Official Washington rallies ’round a cause |
Patrick Kennedy announced earlier this year that he would not seek relection to Congress in order to devote the next phase of his life to fighting the stigma of mental illness. I did an earlier post in which I expressed the hope that he would investigate the world of holistic mental health if he really wanted to make a difference in the lives of the so-called mentally ill. Most of us know that this a naive hope, given that Kennedy’s world is Washington politics. Power brokers in Washington like to associate with power brokers like themselves, even long after they’ve left Washington.
It comes as no surprise that Kennedy has announced the formation of www.moonshot.org
to bring the best minds in neuroscience together to work on the to fight the “stigma” of mental illness by taking the same old tired scientific backscratching approach.
The website has posted a letter to Mr. Kennedy from The Society for Neuroscience (SfN) that makes my holistic heart sink.

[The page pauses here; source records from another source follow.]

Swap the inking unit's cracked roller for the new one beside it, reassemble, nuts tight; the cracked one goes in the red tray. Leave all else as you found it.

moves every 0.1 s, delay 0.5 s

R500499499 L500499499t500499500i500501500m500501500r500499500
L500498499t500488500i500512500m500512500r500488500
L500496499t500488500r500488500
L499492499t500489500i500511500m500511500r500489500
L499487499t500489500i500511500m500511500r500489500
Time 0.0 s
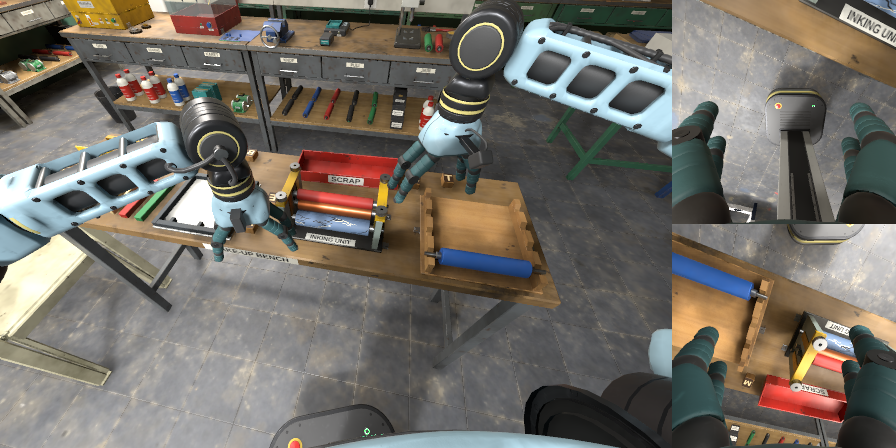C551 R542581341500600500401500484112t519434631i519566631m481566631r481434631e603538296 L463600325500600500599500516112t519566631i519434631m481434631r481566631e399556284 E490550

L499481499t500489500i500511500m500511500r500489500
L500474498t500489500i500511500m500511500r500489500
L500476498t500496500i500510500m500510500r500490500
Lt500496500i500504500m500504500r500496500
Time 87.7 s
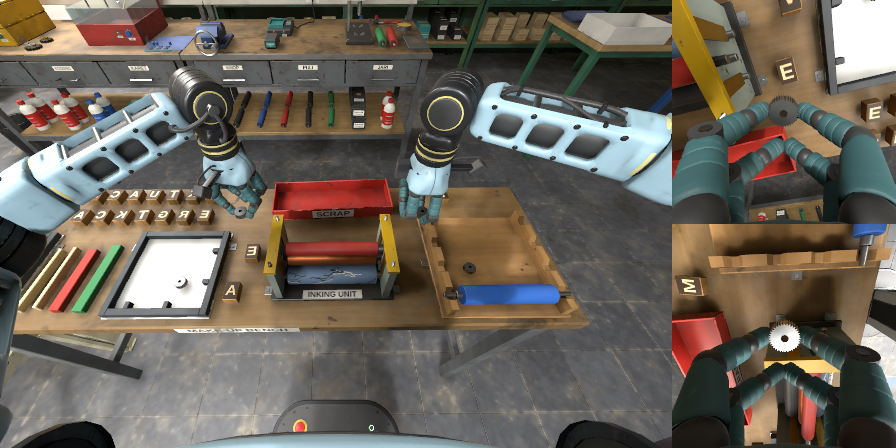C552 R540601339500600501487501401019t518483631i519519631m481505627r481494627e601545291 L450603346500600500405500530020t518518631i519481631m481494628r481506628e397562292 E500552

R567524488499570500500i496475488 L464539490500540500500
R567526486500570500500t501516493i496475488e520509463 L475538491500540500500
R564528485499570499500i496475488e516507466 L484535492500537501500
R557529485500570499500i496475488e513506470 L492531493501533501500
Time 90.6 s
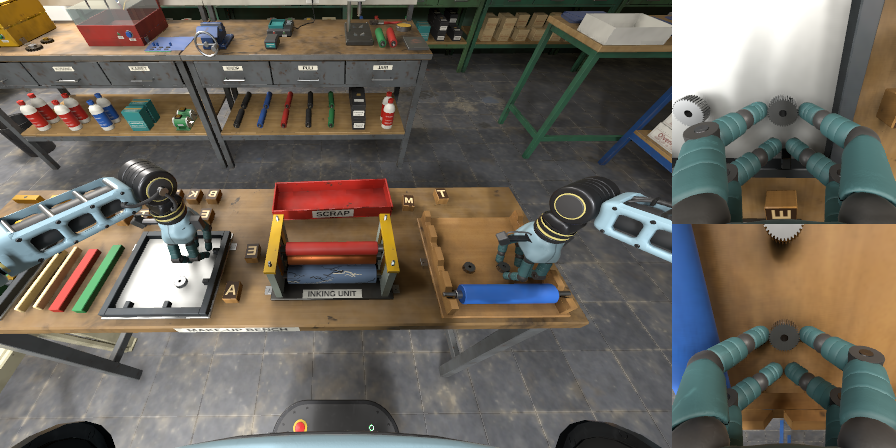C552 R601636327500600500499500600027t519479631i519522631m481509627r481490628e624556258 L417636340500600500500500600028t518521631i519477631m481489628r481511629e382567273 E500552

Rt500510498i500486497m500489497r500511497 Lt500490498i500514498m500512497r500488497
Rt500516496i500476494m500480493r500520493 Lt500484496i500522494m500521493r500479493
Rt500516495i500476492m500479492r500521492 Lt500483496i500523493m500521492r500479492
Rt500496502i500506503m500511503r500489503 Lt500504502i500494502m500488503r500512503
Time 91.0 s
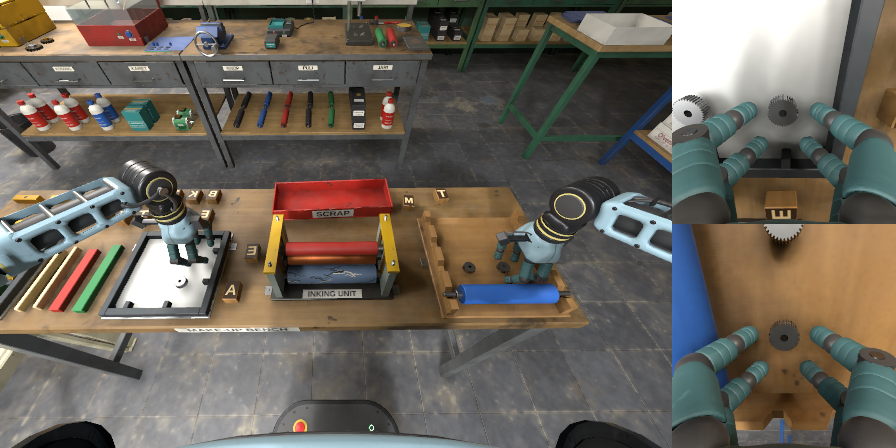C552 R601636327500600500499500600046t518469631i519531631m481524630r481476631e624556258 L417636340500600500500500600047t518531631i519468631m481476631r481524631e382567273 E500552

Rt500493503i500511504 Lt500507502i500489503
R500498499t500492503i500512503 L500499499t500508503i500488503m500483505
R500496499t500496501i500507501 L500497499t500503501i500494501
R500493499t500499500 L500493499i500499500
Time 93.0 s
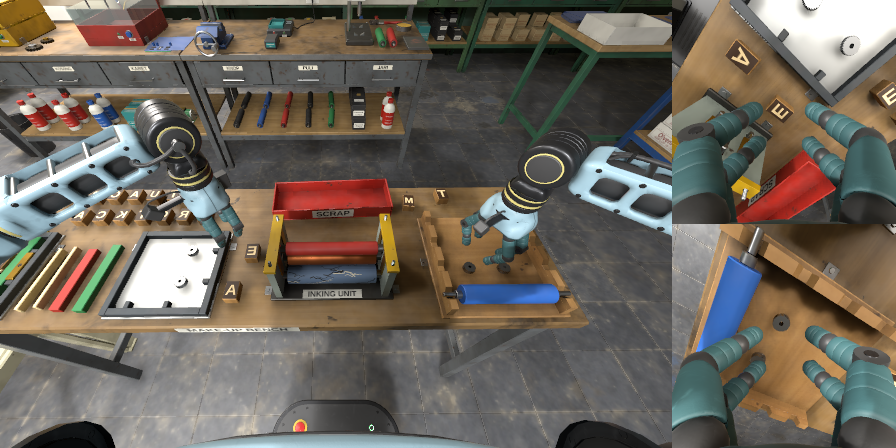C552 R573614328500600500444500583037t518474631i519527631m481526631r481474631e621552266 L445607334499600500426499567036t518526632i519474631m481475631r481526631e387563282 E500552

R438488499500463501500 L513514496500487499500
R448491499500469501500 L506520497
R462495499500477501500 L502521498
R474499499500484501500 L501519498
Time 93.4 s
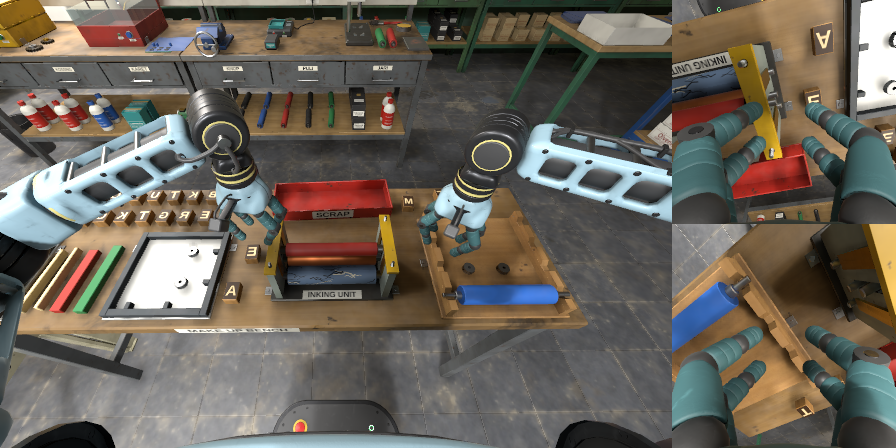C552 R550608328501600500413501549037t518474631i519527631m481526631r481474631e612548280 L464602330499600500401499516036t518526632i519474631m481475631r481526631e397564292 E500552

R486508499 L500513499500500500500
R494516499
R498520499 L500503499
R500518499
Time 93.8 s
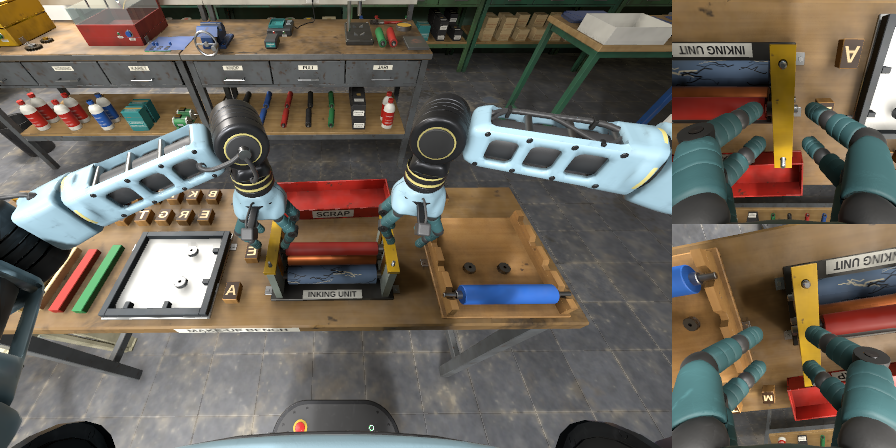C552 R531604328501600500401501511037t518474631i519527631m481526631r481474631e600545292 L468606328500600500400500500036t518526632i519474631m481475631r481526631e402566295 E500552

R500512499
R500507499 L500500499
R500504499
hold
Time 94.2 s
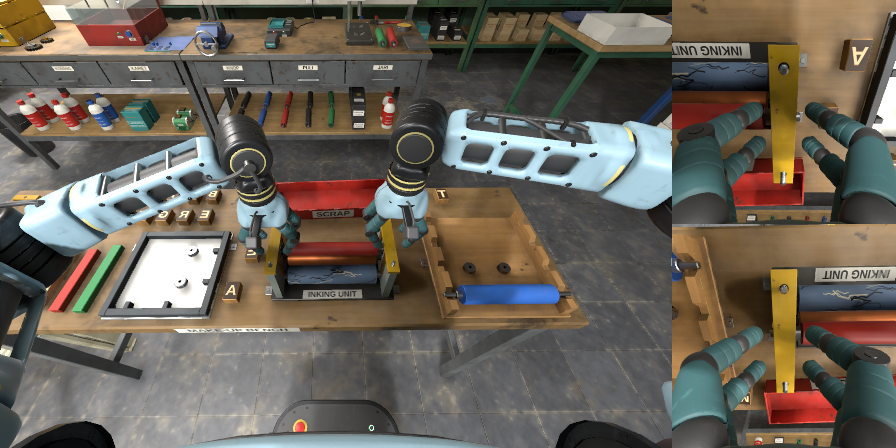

It’s the usual scientific neurobabble about mental illness as a diseased brain, and how SCIENCE is going to tackle a subject where it has continously failed to get even a passing grade.
The SfN has been tasked by Kennedy to identify gaps in the knowledge base and research infrastructure
- Identify critical research areas and gaps in scientific knowledge
- Support the most creative science, both emerging topics and innovative approaches
- Ensure outstanding young scientists are inspired and motivated to continue in research and are free to take risks and innovate
- Establish new partnerships across disciplines that are currently far apart and disconnected
- Enrich the scientific infrastructure by developing new cutting-edge technologies to explore how genes, cells, neural networks and systems operate in the healthy brain and how normal processes are altered in the diseased or injured brain
- Develop and support coordinating mechanisms, helping researchers collaborate, share resources, and exchange ideas and information among different institutions both nationally and internationally
- Remove barriers to new treatments through radically rethinking partnerships between academic laboratories, the pharmaceutical industry, and health care providers
- Ensure a sustained and aggressive national research funding commitment that enables progress on all of the above.
I’m sure you’ve all noticed the glaring gap in this initiative. The gap is that there are plenty of people who know how to overcome so-called mental illness, have been doing so successfully for years, and apparently this organization is not at all aware that this is happening all over the world. Those who have succeeded in overcoming the stigma of mental illness almost unanimously discredit brain chemistry as a source of their problems but also cite the brain chemistry model as the reason why their recovery is prolongued. That’s why there is no representation from working well in the SfN.
The outcomes of this discredited approach will be: drum roll, please:
- More conferences
- More chance for neuroscientists to network at conferences
- More money thrown at universities to attract young, rigid scientifc minds
- More drugs
- More academic articles
- More funded people to shout down dissent
- Washington galas “to fight the stigma”
- Presidential iniatives “to fight the stigma”
- Little or no progress in overcoming mental illness, because, as you can see, the biochemical model of mental illness is a front for industry.
Mr. Kennedy, there would be no stigma if the labelled mentally ill were actually getting well in sufficiently large numbers to make public health and social policies over the last few decades look well-directed. As a population, the so-called mentally ill are in dire straights. As individuals, many are doing really well because they have taken it upon themselves to do so, against the best scientific advice.
Washington loves a good stigma buster chance to party and party it will.